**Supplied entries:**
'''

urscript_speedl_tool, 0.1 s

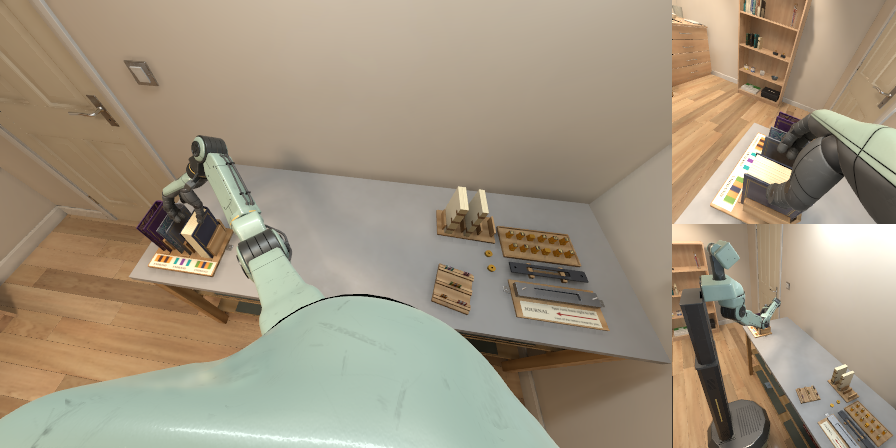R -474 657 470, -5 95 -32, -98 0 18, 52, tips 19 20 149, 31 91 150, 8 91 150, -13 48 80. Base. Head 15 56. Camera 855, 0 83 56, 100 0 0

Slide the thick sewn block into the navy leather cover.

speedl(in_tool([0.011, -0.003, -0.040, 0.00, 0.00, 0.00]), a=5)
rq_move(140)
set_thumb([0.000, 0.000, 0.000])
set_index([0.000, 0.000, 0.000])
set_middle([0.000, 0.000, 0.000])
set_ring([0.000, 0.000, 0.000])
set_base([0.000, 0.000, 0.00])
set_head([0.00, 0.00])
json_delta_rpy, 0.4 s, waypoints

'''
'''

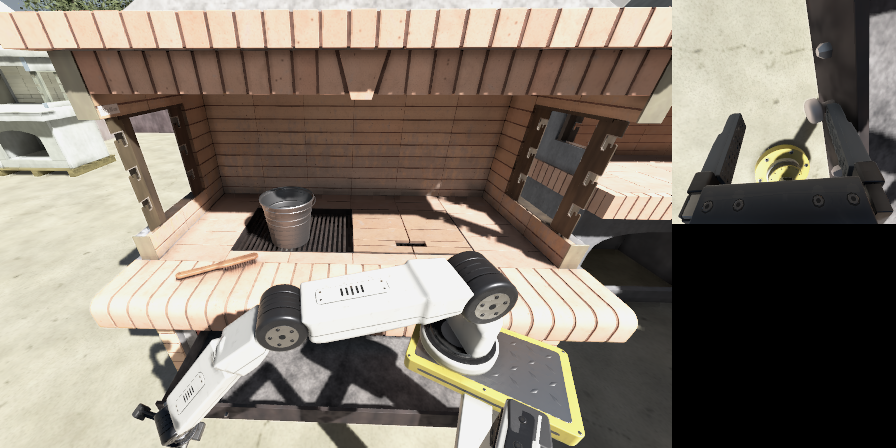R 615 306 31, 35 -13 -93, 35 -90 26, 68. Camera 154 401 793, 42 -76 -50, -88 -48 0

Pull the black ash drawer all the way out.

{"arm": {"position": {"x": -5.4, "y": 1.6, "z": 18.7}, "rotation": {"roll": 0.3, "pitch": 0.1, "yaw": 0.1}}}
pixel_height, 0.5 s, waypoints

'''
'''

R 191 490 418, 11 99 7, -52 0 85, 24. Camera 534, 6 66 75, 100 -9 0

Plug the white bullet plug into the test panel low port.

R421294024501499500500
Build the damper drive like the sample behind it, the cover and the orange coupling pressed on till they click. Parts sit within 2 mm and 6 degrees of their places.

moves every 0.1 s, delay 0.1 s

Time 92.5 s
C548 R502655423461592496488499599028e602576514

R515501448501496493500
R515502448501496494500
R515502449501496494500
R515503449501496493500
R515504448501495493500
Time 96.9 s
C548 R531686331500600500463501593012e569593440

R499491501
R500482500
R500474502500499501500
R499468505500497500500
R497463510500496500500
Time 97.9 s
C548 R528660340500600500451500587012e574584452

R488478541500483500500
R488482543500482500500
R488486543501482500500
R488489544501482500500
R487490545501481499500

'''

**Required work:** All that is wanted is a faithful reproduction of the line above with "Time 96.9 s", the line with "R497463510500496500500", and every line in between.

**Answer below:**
Time 96.9 s
C548 R531686331500600500463501593012e569593440

R499491501
R500482500
R500474502500499501500
R499468505500497500500
R497463510500496500500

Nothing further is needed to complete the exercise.